Note that the next time you log into your Windows 10 machine, run gpupdate. Then launch a new PowerShell window and run a script. You see verbose PowerShell logs created in the Windows 10 machine directory for the user that ran the script: C:\Users\<user>\Documents.

Speaking of scripts, your next task is to create a script.

Task 4: Create a Script: Enumerate Access Control Lists

Before we create a script, let’s review Access Control Lists.

• In Windows, access to files and directories are managed by Access Control Lists (ACLs). These identify which entities (known as security principals), such as users and groups, can access which resources. ACLs use security identifers to manage which principals can access which resources.
• While you don’t need to know the specific components within ACLs for this task, you do need to know how to use the Get-Acl PowerShell cmdlet to retrieve them. View Get-Acl documentation here.
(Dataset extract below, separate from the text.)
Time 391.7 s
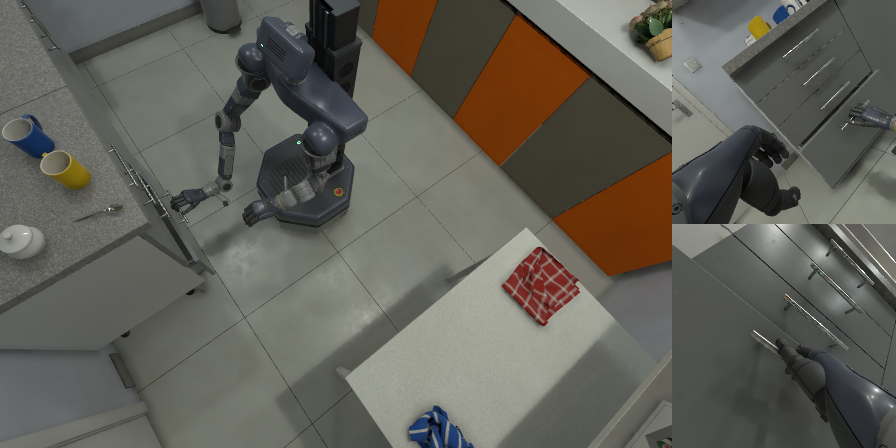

Familiarize yourself with the basics of Get-Acls:

• Get-Acl without any parameters or arguments will return the security descriptors of the directory you’re currently in.
• Get-Acl <filename> will return the specific file’s ACL. We’ll need to use this for our task.

Instructions

For this task, you’ll be working in your nested Windows 10 machine with the following credentials: sysadmin | cybersecurity.

Create a PowerShell script that will enumerate the Access Control List of each file or subdirectory within the current working directory.
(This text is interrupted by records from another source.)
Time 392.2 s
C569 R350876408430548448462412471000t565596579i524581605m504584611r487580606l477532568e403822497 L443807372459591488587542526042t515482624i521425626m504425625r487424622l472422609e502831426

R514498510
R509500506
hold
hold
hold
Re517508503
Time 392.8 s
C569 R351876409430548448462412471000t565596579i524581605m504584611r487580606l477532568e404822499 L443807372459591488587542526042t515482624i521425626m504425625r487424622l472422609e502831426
1. Create a foreach loop. You can use the following template:

   foreach ($item in $directory) {
       <Script block>
   }

2. Above the foreach condition, set a variable, $directory, to the contents of the current directory.
3. Replace the script block placeholder with the command to enumerate the ACL of a file, using the $item variable in place of the file name.
   • You’ll need to use the following cmdlets:
     • Get-ChildItem (or any alias of Get-ChildItem, such as ls or dir)
     • Get-Acl
4. Save this script in C:\Users\sysadmin\Documents as enum_acls.ps1.
5. Test this script by moving to any directory (cd C:\Windows), and running C:\Users\sysadmin\Documents\enum_acls.ps1 (enter the full path and file name).
   • You should see the ACL output of each file or subdirectory where you ran the script from.
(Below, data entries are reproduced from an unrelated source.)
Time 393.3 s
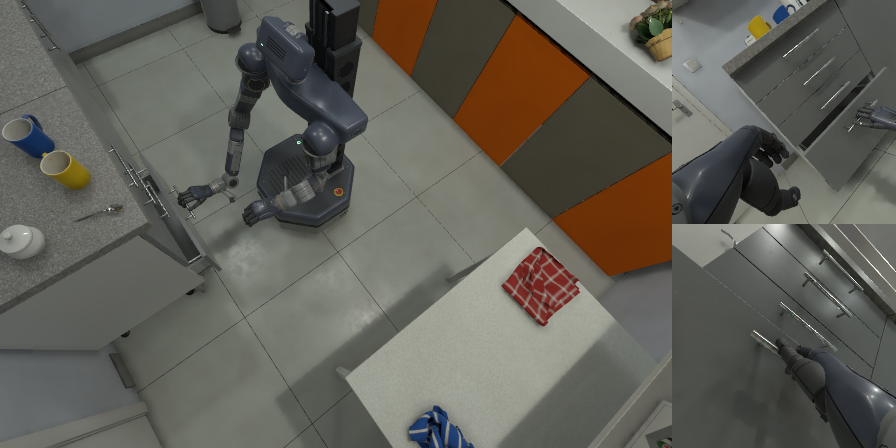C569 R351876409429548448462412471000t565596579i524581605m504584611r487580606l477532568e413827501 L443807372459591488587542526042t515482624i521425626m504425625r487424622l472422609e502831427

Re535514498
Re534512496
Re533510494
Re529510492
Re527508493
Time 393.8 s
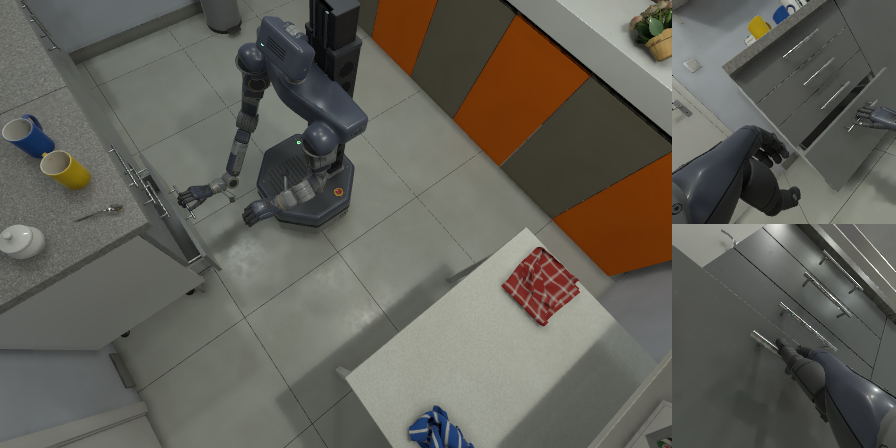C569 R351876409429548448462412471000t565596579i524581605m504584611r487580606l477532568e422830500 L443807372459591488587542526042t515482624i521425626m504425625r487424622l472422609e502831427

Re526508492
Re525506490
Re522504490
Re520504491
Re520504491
Bonus Task 5: Verify Your PowerShell Logging GPO

For this task we’ll want to test and verify that our PowerShell logging GPO is working properly.

Instructions

• Ensure you’re logged into the Windows 10 machine as sysadmin | cybersecurity.
• Run gpupdate in an administrative PowerShell window to pull the latest Active Directory changes.
• Close and relaunch PowerShell into an administrative session.
• Navigate to a directory you want to see the ACLs in. You can go to C:\Windows, as you did in Task 4.
• Run the enum_acls.ps1 script using the full file path and name such as the one in Task 4.
• Check the C:\Users\sysadmin\Documents for your new logs.
  • You should see a directory with the current date (for example, 20200908) as the directory name. Your new transcribed PowerShell logs should be inside.

Submission Guidelines

Provide the following:

• Deliverable for Task 1: Take a screenshot of all the GPOs created for this homework assignment. To find these, launch the Group Policy Management tool, select Group Policy Objects, and take a screenshot of the GPOs you’ve created.
• Deliverable for Task 2: Submit a screenshot of the different Account Lockout policies in Group Policy Management Editor. It should show the three values you set under the Policy and Policy Setting columns.
• Deliverable for Task 3: Submit a screenshot of the different Windows PowerShell policies within the Group Policy Management Editor. Four of these should be enabled.
• Deliverable for Task 4: Submit a copy of your enum_acls.ps1 script.
• Deliverable for Bonus Task 5: Submit a screenshot of the contents of one of your transcribed PowerShell logs or a copy of one of the logs.